Scheme for calculation of composite sustainability index

Indicator selection, judgment on the indicator’s impact, and data collection

According to the described methodology, the first step during the integrated sustainability performance assessment is the selection of a suitable set of indicators. In our approach, the indicators were selected based on global reporting initiative (GRI) guidelines. These guidelines provide a set of core and additional indicators. The core indicators are those indicators, which are identified as interesting to most stakeholders and assumed to be material, unless deemed otherwise, on the basis of the GRI reporting principles. However, the final selection should always be performed in close cooperation with the industry. Any additional indicators are optional, for example, some additional indicators can be included if the company is interested in evaluating its influence on sustainable development. Likewise, some core indicators can also be excluded, as they are not being measured or are seen as unimportant. The environmental indicators are selected from three aspects: (1) Material, (2) Energy, and (3) Emissions, Effluents, Waste. The societal indicators are chosen from the next three groups: (1) Employment, (2) Occupational Health and Safety, and (3) Diversity and Equal Opportunities. Eight economic indicators are presented from the aspect of economic performance.

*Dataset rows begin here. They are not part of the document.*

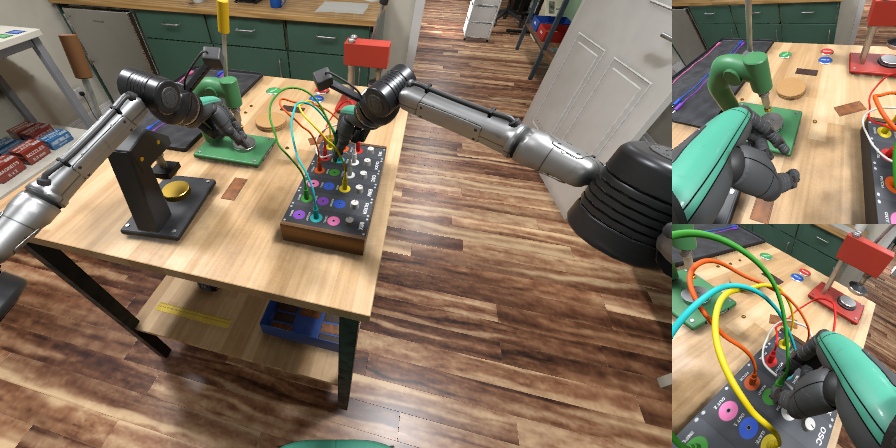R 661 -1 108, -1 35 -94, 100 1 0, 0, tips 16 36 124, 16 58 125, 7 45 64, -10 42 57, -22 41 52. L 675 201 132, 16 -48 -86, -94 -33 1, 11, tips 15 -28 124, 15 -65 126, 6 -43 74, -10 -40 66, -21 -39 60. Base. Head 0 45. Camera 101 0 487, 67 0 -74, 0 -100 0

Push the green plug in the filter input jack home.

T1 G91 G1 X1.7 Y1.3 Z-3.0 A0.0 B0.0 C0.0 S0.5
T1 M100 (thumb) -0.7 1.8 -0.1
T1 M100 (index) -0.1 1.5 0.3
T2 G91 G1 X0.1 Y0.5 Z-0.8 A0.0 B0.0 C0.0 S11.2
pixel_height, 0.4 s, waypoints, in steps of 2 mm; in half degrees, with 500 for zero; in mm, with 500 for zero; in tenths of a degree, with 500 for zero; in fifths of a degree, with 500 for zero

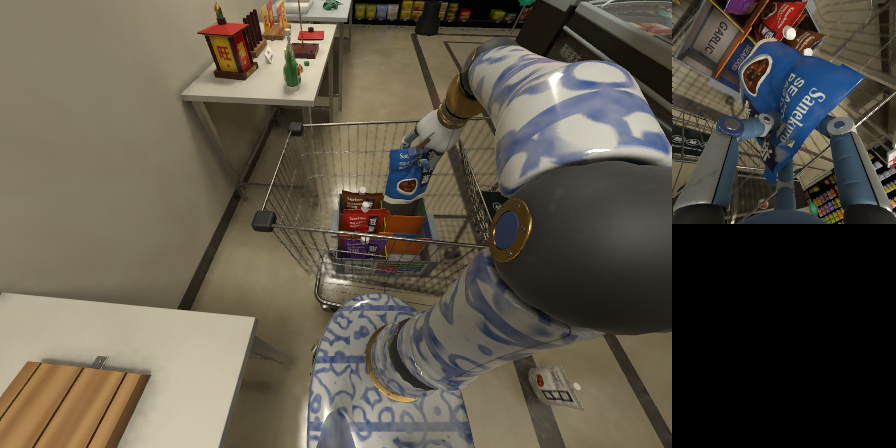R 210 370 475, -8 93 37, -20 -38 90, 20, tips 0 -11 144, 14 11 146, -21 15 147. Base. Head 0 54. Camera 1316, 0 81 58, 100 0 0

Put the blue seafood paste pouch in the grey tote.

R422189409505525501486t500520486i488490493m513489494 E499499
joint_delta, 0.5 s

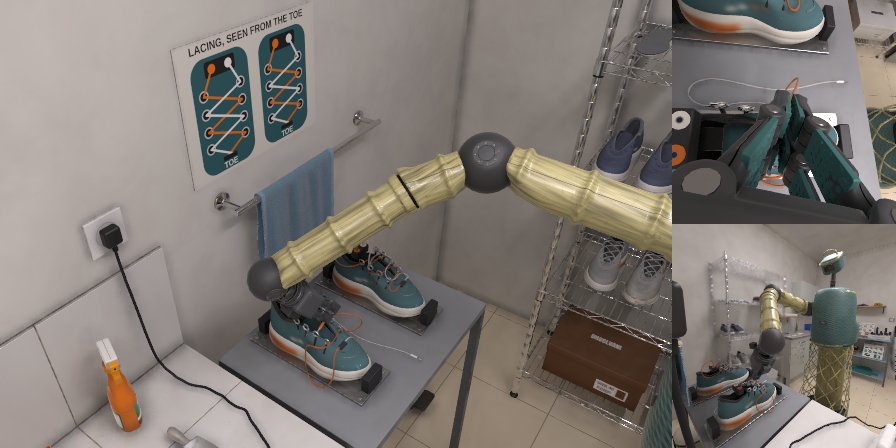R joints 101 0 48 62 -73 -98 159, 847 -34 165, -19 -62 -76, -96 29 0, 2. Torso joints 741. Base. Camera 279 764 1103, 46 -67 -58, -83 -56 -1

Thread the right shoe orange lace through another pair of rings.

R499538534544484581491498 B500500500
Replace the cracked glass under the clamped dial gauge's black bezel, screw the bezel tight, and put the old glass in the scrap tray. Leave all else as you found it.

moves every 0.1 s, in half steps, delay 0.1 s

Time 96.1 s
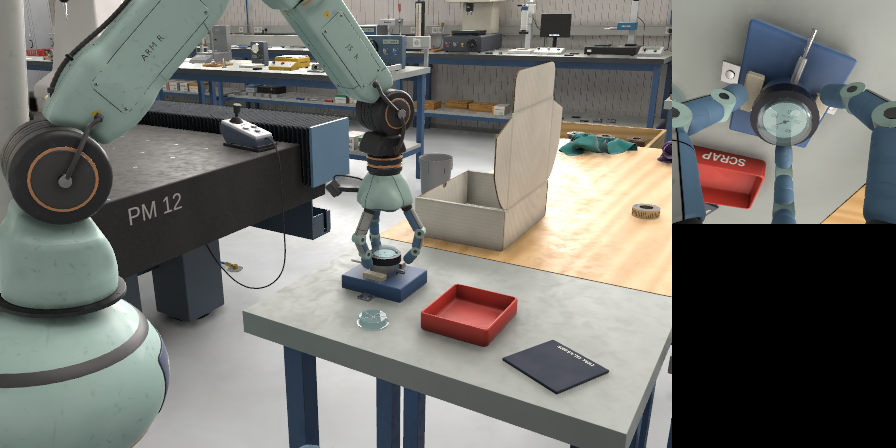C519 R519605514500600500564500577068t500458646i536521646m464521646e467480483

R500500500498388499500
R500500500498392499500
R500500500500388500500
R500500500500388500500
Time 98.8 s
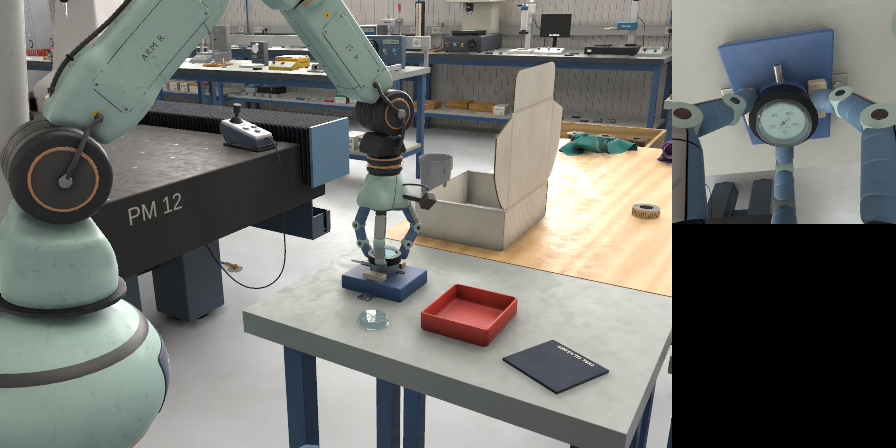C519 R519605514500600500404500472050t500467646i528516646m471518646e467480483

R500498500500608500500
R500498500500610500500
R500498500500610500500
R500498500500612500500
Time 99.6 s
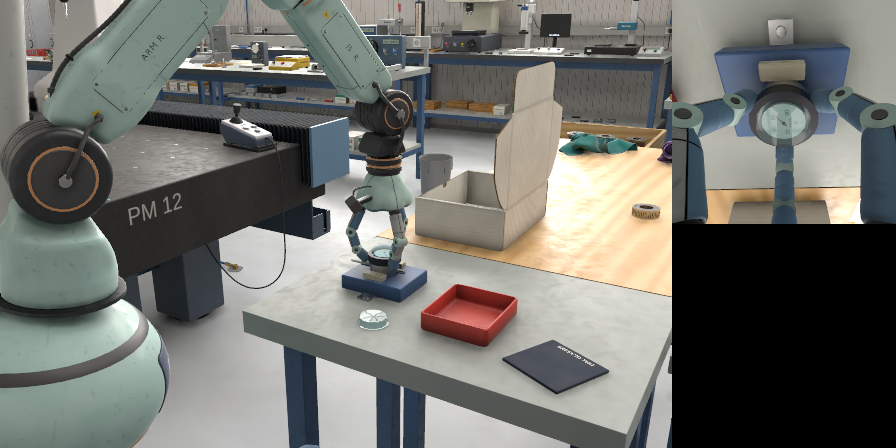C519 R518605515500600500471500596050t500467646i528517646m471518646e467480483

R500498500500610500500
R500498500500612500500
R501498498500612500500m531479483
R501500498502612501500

In the next step, the indicators are divided into groups in regard to their influences on sustainable development. These groups consist of those whose increasing value have a positive impact on sustainable development (I +), e.g., paper recycling, and alternatively those whose increasing values have a negative impact (I ), e.g., freshwater consumption. Depending on which group the indicator is assigned to, the normalization equation will be different for every normalization method applied.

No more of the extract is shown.